也不知多久,季琢终是放过了那块嫩肉,一手揽住沈已墨的腰身,一手捧着沈已墨的后脑勺,俯首覆上了嫣红的唇瓣,探舌而入,轻轻敲打着雪白的齿列,但身下那人却并未松开齿列放他进去。
季琢微微直起身子来,低声道:“沈已墨,你不是要我吻你一回么?”
沈已墨已被季琢作弄得有些失神,闻言,乖顺地松开齿列,面上尽是丽色。
眼前的沈已墨双目紧闭,眼帘与眼睫却不住地颤抖着,全然是一副任凭他肆虐的模样。
季琢不善风月之事,上回亲吻,更是不慎咬到了沈已墨的软舌,是以,这回他并不即刻吻下,反是眉间微蹙,思索着如何亲吻才能令沈已墨欢愉。

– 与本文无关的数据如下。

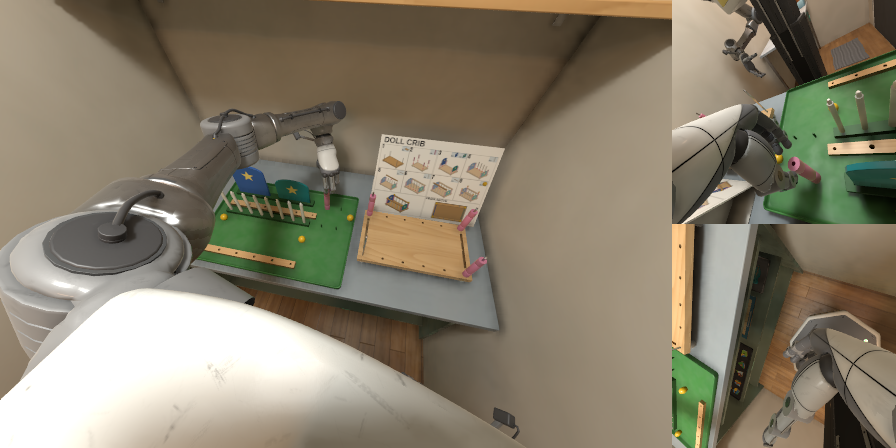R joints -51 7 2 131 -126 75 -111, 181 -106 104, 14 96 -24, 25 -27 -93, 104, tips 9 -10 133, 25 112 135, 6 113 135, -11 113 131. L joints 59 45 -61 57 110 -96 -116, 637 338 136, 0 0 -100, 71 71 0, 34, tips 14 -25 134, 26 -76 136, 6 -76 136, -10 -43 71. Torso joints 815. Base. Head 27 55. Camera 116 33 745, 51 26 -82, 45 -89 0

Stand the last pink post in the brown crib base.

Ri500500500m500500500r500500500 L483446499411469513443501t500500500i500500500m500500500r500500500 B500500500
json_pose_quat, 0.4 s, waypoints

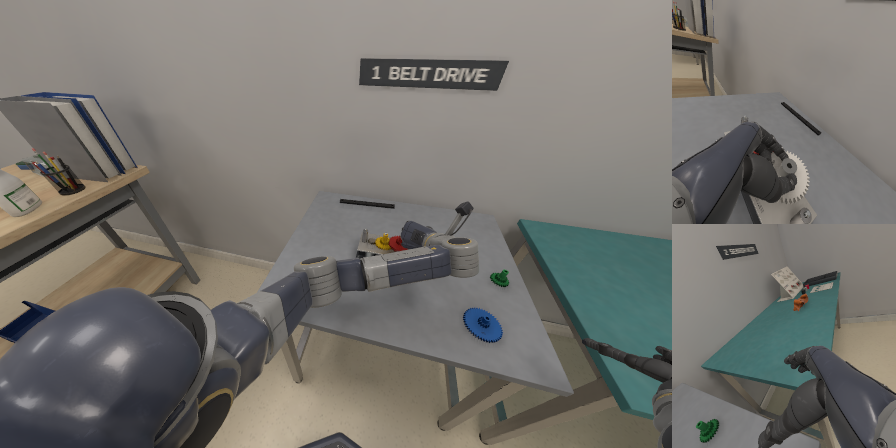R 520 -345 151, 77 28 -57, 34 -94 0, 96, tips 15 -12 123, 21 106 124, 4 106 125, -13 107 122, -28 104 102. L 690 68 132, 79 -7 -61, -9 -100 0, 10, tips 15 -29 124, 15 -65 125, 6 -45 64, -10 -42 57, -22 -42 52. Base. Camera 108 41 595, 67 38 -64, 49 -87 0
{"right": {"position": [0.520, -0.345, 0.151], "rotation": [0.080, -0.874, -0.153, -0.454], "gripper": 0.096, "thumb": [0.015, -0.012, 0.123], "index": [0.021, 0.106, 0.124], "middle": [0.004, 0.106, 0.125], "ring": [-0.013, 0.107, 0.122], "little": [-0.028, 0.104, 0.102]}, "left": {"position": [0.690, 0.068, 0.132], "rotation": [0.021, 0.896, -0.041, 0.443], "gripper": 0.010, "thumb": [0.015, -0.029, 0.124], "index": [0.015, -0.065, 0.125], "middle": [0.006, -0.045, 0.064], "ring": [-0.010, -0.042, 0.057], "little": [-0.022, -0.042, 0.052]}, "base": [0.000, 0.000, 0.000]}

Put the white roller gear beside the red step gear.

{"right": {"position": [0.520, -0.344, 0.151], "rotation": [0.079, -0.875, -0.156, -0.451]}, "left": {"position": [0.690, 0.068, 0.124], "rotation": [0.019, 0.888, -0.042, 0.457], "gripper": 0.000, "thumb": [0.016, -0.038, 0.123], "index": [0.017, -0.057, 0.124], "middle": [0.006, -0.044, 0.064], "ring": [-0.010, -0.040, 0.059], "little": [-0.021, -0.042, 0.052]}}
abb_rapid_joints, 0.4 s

沈已墨迟迟未等到季琢的亲吻,心下的欢喜渐渐褪去,滚烫的面颊也冷了下去,他不愿睁开眼去看季琢冷淡的眉眼,一时间不知如何是好。
只他还未想好要如何,因齿列松开得过久,却有一道银丝偷偷地溜了出来。
季琢被那道银丝所惑,再无思索的功夫,低首吻了上去。
柔软敏感的口腔陡地被闯入,沈已墨不由地抱住季琢的腰身,将自己的软得一塌糊涂的身子贴了上去。
季琢怕伤着沈已墨,小心翼翼地亲吻着,一吻毕,他如同运行了一周天的道家心法一般,额间皆是细小的汗珠子。
沈已墨在季琢怀中瘫软了良久,方仰首笑吟吟地道:“季公子真真是个守诺之人,假若适才我说的不是‘吻我一回’而是‘与我欢爱一回’,季公子,你当如何?”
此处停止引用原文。